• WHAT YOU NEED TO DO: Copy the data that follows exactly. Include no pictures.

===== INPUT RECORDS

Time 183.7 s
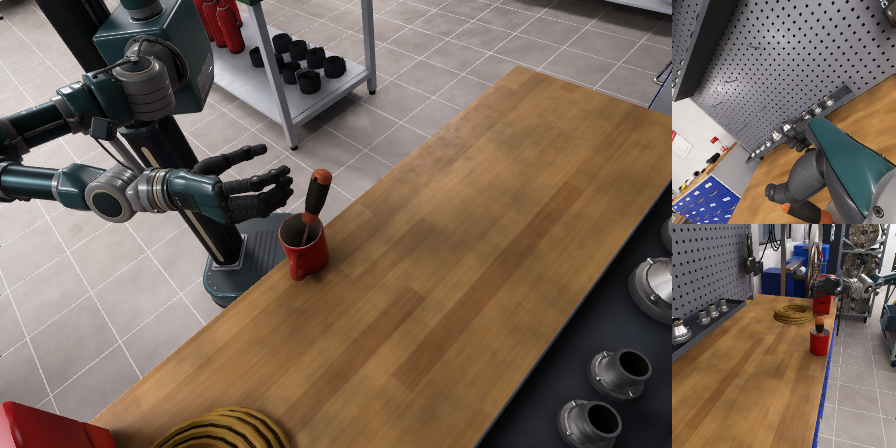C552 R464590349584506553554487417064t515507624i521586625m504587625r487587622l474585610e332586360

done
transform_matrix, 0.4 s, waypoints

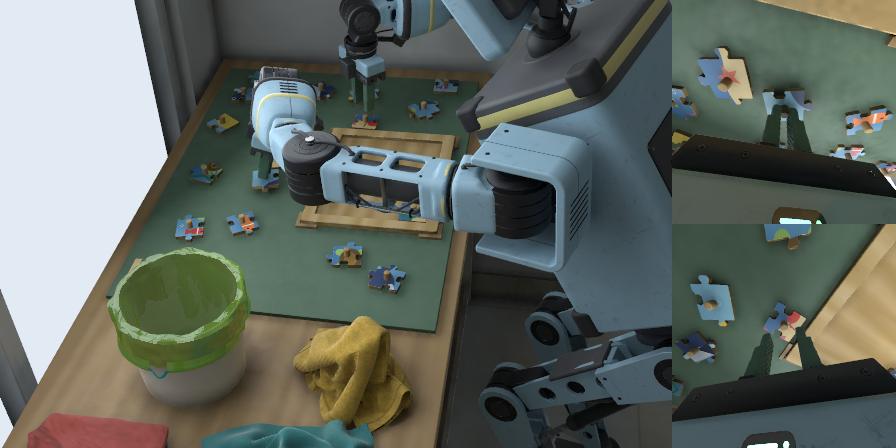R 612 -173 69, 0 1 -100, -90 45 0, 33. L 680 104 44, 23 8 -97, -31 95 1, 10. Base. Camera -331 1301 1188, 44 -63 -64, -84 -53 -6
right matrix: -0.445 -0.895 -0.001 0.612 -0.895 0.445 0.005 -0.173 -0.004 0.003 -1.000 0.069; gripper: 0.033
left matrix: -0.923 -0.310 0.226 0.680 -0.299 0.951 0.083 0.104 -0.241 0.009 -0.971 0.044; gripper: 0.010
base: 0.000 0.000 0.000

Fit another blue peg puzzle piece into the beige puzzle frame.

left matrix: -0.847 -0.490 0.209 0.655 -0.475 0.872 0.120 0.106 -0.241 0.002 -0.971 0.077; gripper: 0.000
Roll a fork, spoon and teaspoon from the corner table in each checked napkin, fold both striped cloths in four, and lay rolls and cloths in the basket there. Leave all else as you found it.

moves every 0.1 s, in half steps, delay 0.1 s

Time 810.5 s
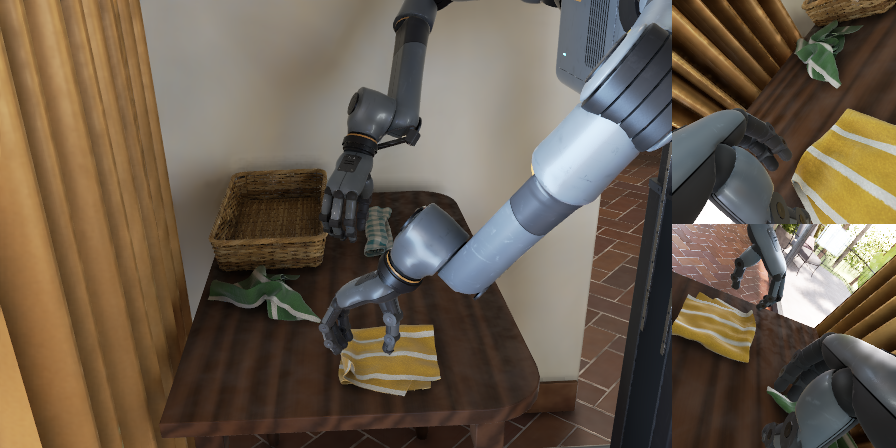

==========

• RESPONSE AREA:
Time 183.7 s
C552 R464590349584506553554487417064t515507624i521586625m504587625r487587622l474585610e332586360

done
transform_matrix, 0.4 s, waypoints

R 612 -173 69, 0 1 -100, -90 45 0, 33. L 680 104 44, 23 8 -97, -31 95 1, 10. Base. Camera -331 1301 1188, 44 -63 -64, -84 -53 -6
right matrix: -0.445 -0.895 -0.001 0.612 -0.895 0.445 0.005 -0.173 -0.004 0.003 -1.000 0.069; gripper: 0.033
left matrix: -0.923 -0.310 0.226 0.680 -0.299 0.951 0.083 0.104 -0.241 0.009 -0.971 0.044; gripper: 0.010
base: 0.000 0.000 0.000

Fit another blue peg puzzle piece into the beige puzzle frame.

left matrix: -0.847 -0.490 0.209 0.655 -0.475 0.872 0.120 0.106 -0.241 0.002 -0.971 0.077; gripper: 0.000
Roll a fork, spoon and teaspoon from the corner table in each checked napkin, fold both striped cloths in four, and lay rolls and cloths in the basket there. Leave all else as you found it.

moves every 0.1 s, in half steps, delay 0.1 s

Time 810.5 s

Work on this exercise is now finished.